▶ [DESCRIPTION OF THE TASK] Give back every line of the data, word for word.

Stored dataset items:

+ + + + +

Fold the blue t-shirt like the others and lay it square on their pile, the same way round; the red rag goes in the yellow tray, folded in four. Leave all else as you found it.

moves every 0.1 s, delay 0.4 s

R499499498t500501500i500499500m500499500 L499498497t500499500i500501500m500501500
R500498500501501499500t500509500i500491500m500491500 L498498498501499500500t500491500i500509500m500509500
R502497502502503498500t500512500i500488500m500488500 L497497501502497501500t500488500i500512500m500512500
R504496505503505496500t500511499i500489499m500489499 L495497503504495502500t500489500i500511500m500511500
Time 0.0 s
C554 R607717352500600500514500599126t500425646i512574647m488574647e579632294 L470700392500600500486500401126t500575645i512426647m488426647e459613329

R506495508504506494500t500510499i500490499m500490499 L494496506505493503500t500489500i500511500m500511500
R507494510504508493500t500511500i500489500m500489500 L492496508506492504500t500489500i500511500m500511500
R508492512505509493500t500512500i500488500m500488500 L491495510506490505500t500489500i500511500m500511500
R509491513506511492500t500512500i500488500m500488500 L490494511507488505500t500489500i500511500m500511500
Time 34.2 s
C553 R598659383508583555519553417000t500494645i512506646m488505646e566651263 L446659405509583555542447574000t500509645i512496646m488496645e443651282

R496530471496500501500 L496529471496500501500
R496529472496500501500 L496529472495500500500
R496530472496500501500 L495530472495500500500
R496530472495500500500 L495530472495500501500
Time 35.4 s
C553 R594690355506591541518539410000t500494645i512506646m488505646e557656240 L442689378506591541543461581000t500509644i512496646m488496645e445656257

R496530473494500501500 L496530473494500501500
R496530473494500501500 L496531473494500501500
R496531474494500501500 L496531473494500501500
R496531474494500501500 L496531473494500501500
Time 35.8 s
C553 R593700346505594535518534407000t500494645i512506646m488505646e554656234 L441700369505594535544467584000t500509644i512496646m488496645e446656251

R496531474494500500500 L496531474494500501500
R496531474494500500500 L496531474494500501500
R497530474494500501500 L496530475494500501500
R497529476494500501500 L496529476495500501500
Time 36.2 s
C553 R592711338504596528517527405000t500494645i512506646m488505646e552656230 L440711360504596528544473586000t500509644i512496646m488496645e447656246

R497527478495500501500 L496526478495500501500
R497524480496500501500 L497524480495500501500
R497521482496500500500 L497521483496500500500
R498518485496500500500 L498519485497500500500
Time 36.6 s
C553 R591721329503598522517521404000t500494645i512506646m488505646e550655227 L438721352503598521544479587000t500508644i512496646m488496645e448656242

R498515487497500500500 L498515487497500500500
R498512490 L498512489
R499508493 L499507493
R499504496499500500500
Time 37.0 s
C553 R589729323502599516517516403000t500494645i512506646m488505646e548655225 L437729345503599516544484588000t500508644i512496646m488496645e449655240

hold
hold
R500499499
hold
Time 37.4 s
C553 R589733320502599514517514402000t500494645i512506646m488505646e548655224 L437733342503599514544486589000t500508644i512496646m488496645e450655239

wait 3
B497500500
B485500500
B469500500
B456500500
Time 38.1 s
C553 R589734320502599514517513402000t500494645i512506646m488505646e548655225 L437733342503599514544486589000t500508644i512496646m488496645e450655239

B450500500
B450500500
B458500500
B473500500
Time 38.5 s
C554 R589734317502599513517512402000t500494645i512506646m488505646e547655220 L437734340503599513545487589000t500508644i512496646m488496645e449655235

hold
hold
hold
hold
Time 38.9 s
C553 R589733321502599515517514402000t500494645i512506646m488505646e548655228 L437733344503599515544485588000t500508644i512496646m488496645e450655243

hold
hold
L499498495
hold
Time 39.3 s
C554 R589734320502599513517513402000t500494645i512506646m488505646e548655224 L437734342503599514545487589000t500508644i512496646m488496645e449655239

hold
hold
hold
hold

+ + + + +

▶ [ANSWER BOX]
Fold the blue t-shirt like the others and lay it square on their pile, the same way round; the red rag goes in the yellow tray, folded in four. Leave all else as you found it.

moves every 0.1 s, delay 0.4 s

R499499498t500501500i500499500m500499500 L499498497t500499500i500501500m500501500
R500498500501501499500t500509500i500491500m500491500 L498498498501499500500t500491500i500509500m500509500
R502497502502503498500t500512500i500488500m500488500 L497497501502497501500t500488500i500512500m500512500
R504496505503505496500t500511499i500489499m500489499 L495497503504495502500t500489500i500511500m500511500
Time 0.0 s
C554 R607717352500600500514500599126t500425646i512574647m488574647e579632294 L470700392500600500486500401126t500575645i512426647m488426647e459613329

R506495508504506494500t500510499i500490499m500490499 L494496506505493503500t500489500i500511500m500511500
R507494510504508493500t500511500i500489500m500489500 L492496508506492504500t500489500i500511500m500511500
R508492512505509493500t500512500i500488500m500488500 L491495510506490505500t500489500i500511500m500511500
R509491513506511492500t500512500i500488500m500488500 L490494511507488505500t500489500i500511500m500511500
Time 34.2 s
C553 R598659383508583555519553417000t500494645i512506646m488505646e566651263 L446659405509583555542447574000t500509645i512496646m488496645e443651282

R496530471496500501500 L496529471496500501500
R496529472496500501500 L496529472495500500500
R496530472496500501500 L495530472495500500500
R496530472495500500500 L495530472495500501500
Time 35.4 s
C553 R594690355506591541518539410000t500494645i512506646m488505646e557656240 L442689378506591541543461581000t500509644i512496646m488496645e445656257

R496530473494500501500 L496530473494500501500
R496530473494500501500 L496531473494500501500
R496531474494500501500 L496531473494500501500
R496531474494500501500 L496531473494500501500
Time 35.8 s
C553 R593700346505594535518534407000t500494645i512506646m488505646e554656234 L441700369505594535544467584000t500509644i512496646m488496645e446656251

R496531474494500500500 L496531474494500501500
R496531474494500500500 L496531474494500501500
R497530474494500501500 L496530475494500501500
R497529476494500501500 L496529476495500501500
Time 36.2 s
C553 R592711338504596528517527405000t500494645i512506646m488505646e552656230 L440711360504596528544473586000t500509644i512496646m488496645e447656246

R497527478495500501500 L496526478495500501500
R497524480496500501500 L497524480495500501500
R497521482496500500500 L497521483496500500500
R498518485496500500500 L498519485497500500500
Time 36.6 s
C553 R591721329503598522517521404000t500494645i512506646m488505646e550655227 L438721352503598521544479587000t500508644i512496646m488496645e448656242

R498515487497500500500 L498515487497500500500
R498512490 L498512489
R499508493 L499507493
R499504496499500500500
Time 37.0 s
C553 R589729323502599516517516403000t500494645i512506646m488505646e548655225 L437729345503599516544484588000t500508644i512496646m488496645e449655240

hold
hold
R500499499
hold
Time 37.4 s
C553 R589733320502599514517514402000t500494645i512506646m488505646e548655224 L437733342503599514544486589000t500508644i512496646m488496645e450655239

wait 3
B497500500
B485500500
B469500500
B456500500
Time 38.1 s
C553 R589734320502599514517513402000t500494645i512506646m488505646e548655225 L437733342503599514544486589000t500508644i512496646m488496645e450655239

B450500500
B450500500
B458500500
B473500500
Time 38.5 s
C554 R589734317502599513517512402000t500494645i512506646m488505646e547655220 L437734340503599513545487589000t500508644i512496646m488496645e449655235

hold
hold
hold
hold
Time 38.9 s
C553 R589733321502599515517514402000t500494645i512506646m488505646e548655228 L437733344503599515544485588000t500508644i512496646m488496645e450655243

hold
hold
L499498495
hold
Time 39.3 s
C554 R589734320502599513517513402000t500494645i512506646m488505646e548655224 L437734342503599514545487589000t500508644i512496646m488496645e449655239

hold
hold
hold
hold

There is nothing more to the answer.